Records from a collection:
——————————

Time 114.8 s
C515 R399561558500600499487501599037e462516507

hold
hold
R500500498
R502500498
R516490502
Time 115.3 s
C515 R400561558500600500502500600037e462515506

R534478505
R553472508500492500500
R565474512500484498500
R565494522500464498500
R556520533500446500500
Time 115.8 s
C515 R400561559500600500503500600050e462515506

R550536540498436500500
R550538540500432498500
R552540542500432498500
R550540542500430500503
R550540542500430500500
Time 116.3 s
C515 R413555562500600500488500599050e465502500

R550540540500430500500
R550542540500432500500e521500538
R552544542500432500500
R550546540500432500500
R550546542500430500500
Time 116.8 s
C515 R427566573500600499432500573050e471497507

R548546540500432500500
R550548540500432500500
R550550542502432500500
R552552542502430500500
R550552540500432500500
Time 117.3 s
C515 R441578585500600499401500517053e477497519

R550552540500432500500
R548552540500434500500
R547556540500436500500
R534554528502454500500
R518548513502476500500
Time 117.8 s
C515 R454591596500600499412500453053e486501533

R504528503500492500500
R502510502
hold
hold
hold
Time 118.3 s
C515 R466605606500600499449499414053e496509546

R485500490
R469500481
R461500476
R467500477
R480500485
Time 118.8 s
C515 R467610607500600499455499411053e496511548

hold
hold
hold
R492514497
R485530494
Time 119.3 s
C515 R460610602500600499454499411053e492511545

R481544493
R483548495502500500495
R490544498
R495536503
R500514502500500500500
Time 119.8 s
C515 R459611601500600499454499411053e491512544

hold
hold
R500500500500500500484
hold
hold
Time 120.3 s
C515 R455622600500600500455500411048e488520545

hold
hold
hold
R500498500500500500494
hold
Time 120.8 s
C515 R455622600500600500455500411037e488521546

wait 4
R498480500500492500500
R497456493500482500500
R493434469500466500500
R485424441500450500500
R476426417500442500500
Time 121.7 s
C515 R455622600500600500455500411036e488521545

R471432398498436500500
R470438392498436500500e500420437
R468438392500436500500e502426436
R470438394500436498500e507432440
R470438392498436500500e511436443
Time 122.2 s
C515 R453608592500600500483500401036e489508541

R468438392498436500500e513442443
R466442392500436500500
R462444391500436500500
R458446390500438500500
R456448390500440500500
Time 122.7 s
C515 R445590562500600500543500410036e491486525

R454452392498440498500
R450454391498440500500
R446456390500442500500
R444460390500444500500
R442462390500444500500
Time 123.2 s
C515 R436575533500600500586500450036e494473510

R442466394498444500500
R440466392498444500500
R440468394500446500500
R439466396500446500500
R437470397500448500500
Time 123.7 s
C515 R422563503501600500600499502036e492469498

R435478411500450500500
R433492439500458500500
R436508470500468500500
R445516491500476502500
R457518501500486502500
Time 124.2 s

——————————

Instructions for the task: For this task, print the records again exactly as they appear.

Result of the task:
Time 114.8 s
C515 R399561558500600499487501599037e462516507

hold
hold
R500500498
R502500498
R516490502
Time 115.3 s
C515 R400561558500600500502500600037e462515506

R534478505
R553472508500492500500
R565474512500484498500
R565494522500464498500
R556520533500446500500
Time 115.8 s
C515 R400561559500600500503500600050e462515506

R550536540498436500500
R550538540500432498500
R552540542500432498500
R550540542500430500503
R550540542500430500500
Time 116.3 s
C515 R413555562500600500488500599050e465502500

R550540540500430500500
R550542540500432500500e521500538
R552544542500432500500
R550546540500432500500
R550546542500430500500
Time 116.8 s
C515 R427566573500600499432500573050e471497507

R548546540500432500500
R550548540500432500500
R550550542502432500500
R552552542502430500500
R550552540500432500500
Time 117.3 s
C515 R441578585500600499401500517053e477497519

R550552540500432500500
R548552540500434500500
R547556540500436500500
R534554528502454500500
R518548513502476500500
Time 117.8 s
C515 R454591596500600499412500453053e486501533

R504528503500492500500
R502510502
hold
hold
hold
Time 118.3 s
C515 R466605606500600499449499414053e496509546

R485500490
R469500481
R461500476
R467500477
R480500485
Time 118.8 s
C515 R467610607500600499455499411053e496511548

hold
hold
hold
R492514497
R485530494
Time 119.3 s
C515 R460610602500600499454499411053e492511545

R481544493
R483548495502500500495
R490544498
R495536503
R500514502500500500500
Time 119.8 s
C515 R459611601500600499454499411053e491512544

hold
hold
R500500500500500500484
hold
hold
Time 120.3 s
C515 R455622600500600500455500411048e488520545

hold
hold
hold
R500498500500500500494
hold
Time 120.8 s
C515 R455622600500600500455500411037e488521546

wait 4
R498480500500492500500
R497456493500482500500
R493434469500466500500
R485424441500450500500
R476426417500442500500
Time 121.7 s
C515 R455622600500600500455500411036e488521545

R471432398498436500500
R470438392498436500500e500420437
R468438392500436500500e502426436
R470438394500436498500e507432440
R470438392498436500500e511436443
Time 122.2 s
C515 R453608592500600500483500401036e489508541

R468438392498436500500e513442443
R466442392500436500500
R462444391500436500500
R458446390500438500500
R456448390500440500500
Time 122.7 s
C515 R445590562500600500543500410036e491486525

R454452392498440498500
R450454391498440500500
R446456390500442500500
R444460390500444500500
R442462390500444500500
Time 123.2 s
C515 R436575533500600500586500450036e494473510

R442466394498444500500
R440466392498444500500
R440468394500446500500
R439466396500446500500
R437470397500448500500
Time 123.7 s
C515 R422563503501600500600499502036e492469498

R435478411500450500500
R433492439500458500500
R436508470500468500500
R445516491500476502500
R457518501500486502500
Time 124.2 s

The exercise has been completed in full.